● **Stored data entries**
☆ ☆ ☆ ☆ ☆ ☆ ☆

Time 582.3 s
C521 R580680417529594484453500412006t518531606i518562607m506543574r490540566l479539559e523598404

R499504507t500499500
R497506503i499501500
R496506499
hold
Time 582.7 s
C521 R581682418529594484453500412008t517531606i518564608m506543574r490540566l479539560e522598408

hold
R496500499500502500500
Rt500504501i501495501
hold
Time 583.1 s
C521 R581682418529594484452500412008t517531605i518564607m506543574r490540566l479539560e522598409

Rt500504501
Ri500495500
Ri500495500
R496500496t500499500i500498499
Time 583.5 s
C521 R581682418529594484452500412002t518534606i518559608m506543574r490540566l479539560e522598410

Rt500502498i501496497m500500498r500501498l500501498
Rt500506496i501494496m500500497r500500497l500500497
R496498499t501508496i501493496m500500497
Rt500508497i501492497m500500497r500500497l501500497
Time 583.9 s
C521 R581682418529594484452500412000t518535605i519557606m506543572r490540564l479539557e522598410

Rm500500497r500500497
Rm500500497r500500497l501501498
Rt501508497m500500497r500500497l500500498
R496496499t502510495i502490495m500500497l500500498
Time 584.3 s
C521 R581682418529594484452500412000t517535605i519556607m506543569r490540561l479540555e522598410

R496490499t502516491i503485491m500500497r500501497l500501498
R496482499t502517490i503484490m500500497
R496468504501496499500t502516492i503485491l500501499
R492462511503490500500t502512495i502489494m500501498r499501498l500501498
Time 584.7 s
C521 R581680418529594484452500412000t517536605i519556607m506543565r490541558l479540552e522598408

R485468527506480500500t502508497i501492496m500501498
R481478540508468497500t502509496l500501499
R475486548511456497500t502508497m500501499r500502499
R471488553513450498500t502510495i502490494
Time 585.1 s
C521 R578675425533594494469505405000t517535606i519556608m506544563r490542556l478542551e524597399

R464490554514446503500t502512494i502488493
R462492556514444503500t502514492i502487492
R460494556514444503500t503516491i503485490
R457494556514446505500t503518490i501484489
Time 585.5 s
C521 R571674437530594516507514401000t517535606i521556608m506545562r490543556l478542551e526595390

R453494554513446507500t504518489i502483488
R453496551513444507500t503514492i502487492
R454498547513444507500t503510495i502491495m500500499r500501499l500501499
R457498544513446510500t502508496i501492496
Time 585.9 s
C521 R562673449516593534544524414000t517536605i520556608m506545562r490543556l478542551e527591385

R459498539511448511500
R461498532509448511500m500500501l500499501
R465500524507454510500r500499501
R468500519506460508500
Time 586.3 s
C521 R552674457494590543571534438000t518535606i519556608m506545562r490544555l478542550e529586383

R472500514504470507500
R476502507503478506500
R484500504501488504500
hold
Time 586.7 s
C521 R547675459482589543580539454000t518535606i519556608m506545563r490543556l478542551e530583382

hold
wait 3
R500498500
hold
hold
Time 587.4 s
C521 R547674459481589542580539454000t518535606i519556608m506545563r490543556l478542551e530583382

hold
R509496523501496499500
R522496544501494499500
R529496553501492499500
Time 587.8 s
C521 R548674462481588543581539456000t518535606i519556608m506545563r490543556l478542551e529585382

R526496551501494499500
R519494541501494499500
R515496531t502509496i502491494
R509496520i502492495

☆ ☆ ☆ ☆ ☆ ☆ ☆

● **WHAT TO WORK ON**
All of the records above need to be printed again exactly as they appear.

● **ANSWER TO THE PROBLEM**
Time 582.3 s
C521 R580680417529594484453500412006t518531606i518562607m506543574r490540566l479539559e523598404

R499504507t500499500
R497506503i499501500
R496506499
hold
Time 582.7 s
C521 R581682418529594484453500412008t517531606i518564608m506543574r490540566l479539560e522598408

hold
R496500499500502500500
Rt500504501i501495501
hold
Time 583.1 s
C521 R581682418529594484452500412008t517531605i518564607m506543574r490540566l479539560e522598409

Rt500504501
Ri500495500
Ri500495500
R496500496t500499500i500498499
Time 583.5 s
C521 R581682418529594484452500412002t518534606i518559608m506543574r490540566l479539560e522598410

Rt500502498i501496497m500500498r500501498l500501498
Rt500506496i501494496m500500497r500500497l500500497
R496498499t501508496i501493496m500500497
Rt500508497i501492497m500500497r500500497l501500497
Time 583.9 s
C521 R581682418529594484452500412000t518535605i519557606m506543572r490540564l479539557e522598410

Rm500500497r500500497
Rm500500497r500500497l501501498
Rt501508497m500500497r500500497l500500498
R496496499t502510495i502490495m500500497l500500498
Time 584.3 s
C521 R581682418529594484452500412000t517535605i519556607m506543569r490540561l479540555e522598410

R496490499t502516491i503485491m500500497r500501497l500501498
R496482499t502517490i503484490m500500497
R496468504501496499500t502516492i503485491l500501499
R492462511503490500500t502512495i502489494m500501498r499501498l500501498
Time 584.7 s
C521 R581680418529594484452500412000t517536605i519556607m506543565r490541558l479540552e522598408

R485468527506480500500t502508497i501492496m500501498
R481478540508468497500t502509496l500501499
R475486548511456497500t502508497m500501499r500502499
R471488553513450498500t502510495i502490494
Time 585.1 s
C521 R578675425533594494469505405000t517535606i519556608m506544563r490542556l478542551e524597399

R464490554514446503500t502512494i502488493
R462492556514444503500t502514492i502487492
R460494556514444503500t503516491i503485490
R457494556514446505500t503518490i501484489
Time 585.5 s
C521 R571674437530594516507514401000t517535606i521556608m506545562r490543556l478542551e526595390

R453494554513446507500t504518489i502483488
R453496551513444507500t503514492i502487492
R454498547513444507500t503510495i502491495m500500499r500501499l500501499
R457498544513446510500t502508496i501492496
Time 585.9 s
C521 R562673449516593534544524414000t517536605i520556608m506545562r490543556l478542551e527591385

R459498539511448511500
R461498532509448511500m500500501l500499501
R465500524507454510500r500499501
R468500519506460508500
Time 586.3 s
C521 R552674457494590543571534438000t518535606i519556608m506545562r490544555l478542550e529586383

R472500514504470507500
R476502507503478506500
R484500504501488504500
hold
Time 586.7 s
C521 R547675459482589543580539454000t518535606i519556608m506545563r490543556l478542551e530583382

hold
wait 3
R500498500
hold
hold
Time 587.4 s
C521 R547674459481589542580539454000t518535606i519556608m506545563r490543556l478542551e530583382

hold
R509496523501496499500
R522496544501494499500
R529496553501492499500
Time 587.8 s
C521 R548674462481588543581539456000t518535606i519556608m506545563r490543556l478542551e529585382

R526496551501494499500
R519494541501494499500
R515496531t502509496i502491494
R509496520i502492495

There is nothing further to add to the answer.